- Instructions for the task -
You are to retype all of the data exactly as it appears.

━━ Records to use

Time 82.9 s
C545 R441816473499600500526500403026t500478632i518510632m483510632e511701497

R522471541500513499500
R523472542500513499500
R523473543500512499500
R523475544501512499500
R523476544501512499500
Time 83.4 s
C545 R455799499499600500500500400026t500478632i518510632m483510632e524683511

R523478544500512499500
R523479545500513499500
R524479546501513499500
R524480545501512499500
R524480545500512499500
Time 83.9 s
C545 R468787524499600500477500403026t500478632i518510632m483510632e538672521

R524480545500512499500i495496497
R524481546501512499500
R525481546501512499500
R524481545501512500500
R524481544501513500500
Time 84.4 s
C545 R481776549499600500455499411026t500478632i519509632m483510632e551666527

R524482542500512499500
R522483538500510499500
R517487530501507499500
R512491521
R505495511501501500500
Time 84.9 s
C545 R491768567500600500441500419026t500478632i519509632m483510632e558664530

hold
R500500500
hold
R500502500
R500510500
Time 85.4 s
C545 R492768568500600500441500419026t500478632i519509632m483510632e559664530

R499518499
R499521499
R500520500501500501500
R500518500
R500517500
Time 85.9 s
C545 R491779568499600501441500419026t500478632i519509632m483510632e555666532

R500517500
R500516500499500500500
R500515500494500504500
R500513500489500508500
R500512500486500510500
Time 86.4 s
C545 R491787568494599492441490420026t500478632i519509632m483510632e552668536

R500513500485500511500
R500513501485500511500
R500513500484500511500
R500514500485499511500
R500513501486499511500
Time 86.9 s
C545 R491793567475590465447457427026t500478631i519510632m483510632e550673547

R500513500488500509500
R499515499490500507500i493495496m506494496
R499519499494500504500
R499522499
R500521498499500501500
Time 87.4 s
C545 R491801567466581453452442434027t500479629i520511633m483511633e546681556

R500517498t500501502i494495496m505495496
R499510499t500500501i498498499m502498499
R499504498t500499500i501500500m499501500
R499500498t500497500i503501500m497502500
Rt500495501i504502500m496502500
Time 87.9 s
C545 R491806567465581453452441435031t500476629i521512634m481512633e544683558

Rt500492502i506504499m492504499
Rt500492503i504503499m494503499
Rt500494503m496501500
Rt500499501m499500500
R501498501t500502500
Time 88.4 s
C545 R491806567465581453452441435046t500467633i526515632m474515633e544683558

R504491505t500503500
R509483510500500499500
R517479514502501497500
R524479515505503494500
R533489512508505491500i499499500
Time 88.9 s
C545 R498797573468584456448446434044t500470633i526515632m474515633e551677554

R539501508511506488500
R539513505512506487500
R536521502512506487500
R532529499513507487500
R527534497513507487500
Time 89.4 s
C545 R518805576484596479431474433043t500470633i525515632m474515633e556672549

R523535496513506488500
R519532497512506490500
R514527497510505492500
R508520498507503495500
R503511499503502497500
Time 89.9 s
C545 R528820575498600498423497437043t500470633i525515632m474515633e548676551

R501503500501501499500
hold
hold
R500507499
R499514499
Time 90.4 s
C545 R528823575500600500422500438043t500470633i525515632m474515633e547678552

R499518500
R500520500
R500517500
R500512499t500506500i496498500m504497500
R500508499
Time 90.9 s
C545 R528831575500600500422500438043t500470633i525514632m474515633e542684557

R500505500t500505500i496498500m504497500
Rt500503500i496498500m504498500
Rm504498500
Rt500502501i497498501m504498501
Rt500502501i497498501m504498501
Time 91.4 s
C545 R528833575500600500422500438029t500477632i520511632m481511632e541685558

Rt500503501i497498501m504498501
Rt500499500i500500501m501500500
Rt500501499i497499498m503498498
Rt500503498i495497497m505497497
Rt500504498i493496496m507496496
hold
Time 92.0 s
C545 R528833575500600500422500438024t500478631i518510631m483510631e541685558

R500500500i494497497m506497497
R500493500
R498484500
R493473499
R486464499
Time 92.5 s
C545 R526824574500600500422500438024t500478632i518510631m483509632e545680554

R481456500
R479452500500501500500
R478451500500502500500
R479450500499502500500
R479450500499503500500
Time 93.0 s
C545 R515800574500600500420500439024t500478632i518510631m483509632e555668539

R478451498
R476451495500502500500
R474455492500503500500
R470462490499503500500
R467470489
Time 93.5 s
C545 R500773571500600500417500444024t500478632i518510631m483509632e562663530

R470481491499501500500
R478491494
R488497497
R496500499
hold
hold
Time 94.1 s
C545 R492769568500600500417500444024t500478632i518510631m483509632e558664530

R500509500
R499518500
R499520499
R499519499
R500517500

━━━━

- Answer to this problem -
Time 82.9 s
C545 R441816473499600500526500403026t500478632i518510632m483510632e511701497

R522471541500513499500
R523472542500513499500
R523473543500512499500
R523475544501512499500
R523476544501512499500
Time 83.4 s
C545 R455799499499600500500500400026t500478632i518510632m483510632e524683511

R523478544500512499500
R523479545500513499500
R524479546501513499500
R524480545501512499500
R524480545500512499500
Time 83.9 s
C545 R468787524499600500477500403026t500478632i518510632m483510632e538672521

R524480545500512499500i495496497
R524481546501512499500
R525481546501512499500
R524481545501512500500
R524481544501513500500
Time 84.4 s
C545 R481776549499600500455499411026t500478632i519509632m483510632e551666527

R524482542500512499500
R522483538500510499500
R517487530501507499500
R512491521
R505495511501501500500
Time 84.9 s
C545 R491768567500600500441500419026t500478632i519509632m483510632e558664530

hold
R500500500
hold
R500502500
R500510500
Time 85.4 s
C545 R492768568500600500441500419026t500478632i519509632m483510632e559664530

R499518499
R499521499
R500520500501500501500
R500518500
R500517500
Time 85.9 s
C545 R491779568499600501441500419026t500478632i519509632m483510632e555666532

R500517500
R500516500499500500500
R500515500494500504500
R500513500489500508500
R500512500486500510500
Time 86.4 s
C545 R491787568494599492441490420026t500478632i519509632m483510632e552668536

R500513500485500511500
R500513501485500511500
R500513500484500511500
R500514500485499511500
R500513501486499511500
Time 86.9 s
C545 R491793567475590465447457427026t500478631i519510632m483510632e550673547

R500513500488500509500
R499515499490500507500i493495496m506494496
R499519499494500504500
R499522499
R500521498499500501500
Time 87.4 s
C545 R491801567466581453452442434027t500479629i520511633m483511633e546681556

R500517498t500501502i494495496m505495496
R499510499t500500501i498498499m502498499
R499504498t500499500i501500500m499501500
R499500498t500497500i503501500m497502500
Rt500495501i504502500m496502500
Time 87.9 s
C545 R491806567465581453452441435031t500476629i521512634m481512633e544683558

Rt500492502i506504499m492504499
Rt500492503i504503499m494503499
Rt500494503m496501500
Rt500499501m499500500
R501498501t500502500
Time 88.4 s
C545 R491806567465581453452441435046t500467633i526515632m474515633e544683558

R504491505t500503500
R509483510500500499500
R517479514502501497500
R524479515505503494500
R533489512508505491500i499499500
Time 88.9 s
C545 R498797573468584456448446434044t500470633i526515632m474515633e551677554

R539501508511506488500
R539513505512506487500
R536521502512506487500
R532529499513507487500
R527534497513507487500
Time 89.4 s
C545 R518805576484596479431474433043t500470633i525515632m474515633e556672549

R523535496513506488500
R519532497512506490500
R514527497510505492500
R508520498507503495500
R503511499503502497500
Time 89.9 s
C545 R528820575498600498423497437043t500470633i525515632m474515633e548676551

R501503500501501499500
hold
hold
R500507499
R499514499
Time 90.4 s
C545 R528823575500600500422500438043t500470633i525515632m474515633e547678552

R499518500
R500520500
R500517500
R500512499t500506500i496498500m504497500
R500508499
Time 90.9 s
C545 R528831575500600500422500438043t500470633i525514632m474515633e542684557

R500505500t500505500i496498500m504497500
Rt500503500i496498500m504498500
Rm504498500
Rt500502501i497498501m504498501
Rt500502501i497498501m504498501
Time 91.4 s
C545 R528833575500600500422500438029t500477632i520511632m481511632e541685558

Rt500503501i497498501m504498501
Rt500499500i500500501m501500500
Rt500501499i497499498m503498498
Rt500503498i495497497m505497497
Rt500504498i493496496m507496496
hold
Time 92.0 s
C545 R528833575500600500422500438024t500478631i518510631m483510631e541685558

R500500500i494497497m506497497
R500493500
R498484500
R493473499
R486464499
Time 92.5 s
C545 R526824574500600500422500438024t500478632i518510631m483509632e545680554

R481456500
R479452500500501500500
R478451500500502500500
R479450500499502500500
R479450500499503500500
Time 93.0 s
C545 R515800574500600500420500439024t500478632i518510631m483509632e555668539

R478451498
R476451495500502500500
R474455492500503500500
R470462490499503500500
R467470489
Time 93.5 s
C545 R500773571500600500417500444024t500478632i518510631m483509632e562663530

R470481491499501500500
R478491494
R488497497
R496500499
hold
hold
Time 94.1 s
C545 R492769568500600500417500444024t500478632i518510631m483509632e558664530

R500509500
R499518500
R499520499
R499519499
R500517500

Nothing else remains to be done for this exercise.